“Maine Place Names and the peopling of its towns”
Excerpts from “Maine Place Names and the peopling of its towns”, by Ava H. Chadbourne
Randolph
Geographically, the smallest town in Maine, Randolph, Kennebec County, was a part of Old Pittston with the exception of a 50 rod strip of land which had formerly belonged to the Town of Chelsea. Gardiner, including our present West Gardiner, was separated from Old Pittston in 1804, and Randolph was set off from the town on March 4, 1887, and incorporated under the name of West Pittston. Two weeks later the name was changed to Randolph, in honor of a Massachusetts town which in turn had received its name in honor of Peyton Randolph, of Virginia, the first President of the Continental Congress.
Of the old settlers of Pittston, it is very difficult now to determine who was the first on the soil.
I am indebted to Mrs. Ruth J. White for the following statement:
“The first settler in Randolph was Alexander Brown about 1670. He was killed by Indians in 1675. A century passed and then in 1760 a number of families moved from Portland (Falmouth) to this town: Benjamin Fitch, Jonas Winslow, and William Philbrick.” Another writer says that Daniel Sewell and George Williamson were here at an early date; Captain James Bailey, Gideon Barker, and John Jewett were old men in this territory. Prominent among those of past generations were Caleb Stevens, James and Alexander Stevens, and Daniel Jewett who, while employed on the Gardiner estate, transplanted the large elms, the pride of the village.
In Maple Grove Cemetery, marked by a large boulder, is the grave of Lieutenant Nathaniel Berry, the last survivor of General George Washington’s Life Guards.
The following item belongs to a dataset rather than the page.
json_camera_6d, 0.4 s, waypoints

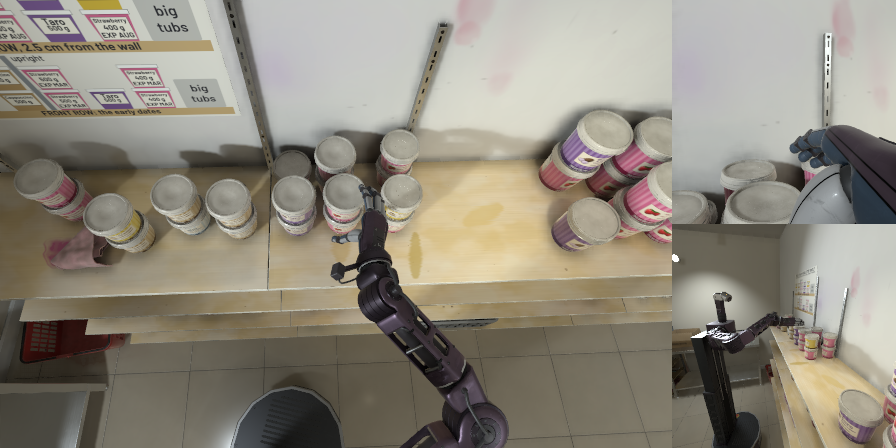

This portion of Old Pittston, now Randolph, was prominent in the business life of the past. Shipbuilding was an early industry; saw mills and other large lumber mills were erected as early as 1808. There was also an old carding and fulling mill on the Togus Stream. A tavern was established early in the 19th century by Samuel Hodgedon. The Gardiner and Pittston bridge was opened as a toll bridge, October 18, 1853, but in 1887 the two towns joined in the purchase of the shares of the bridge and made it free.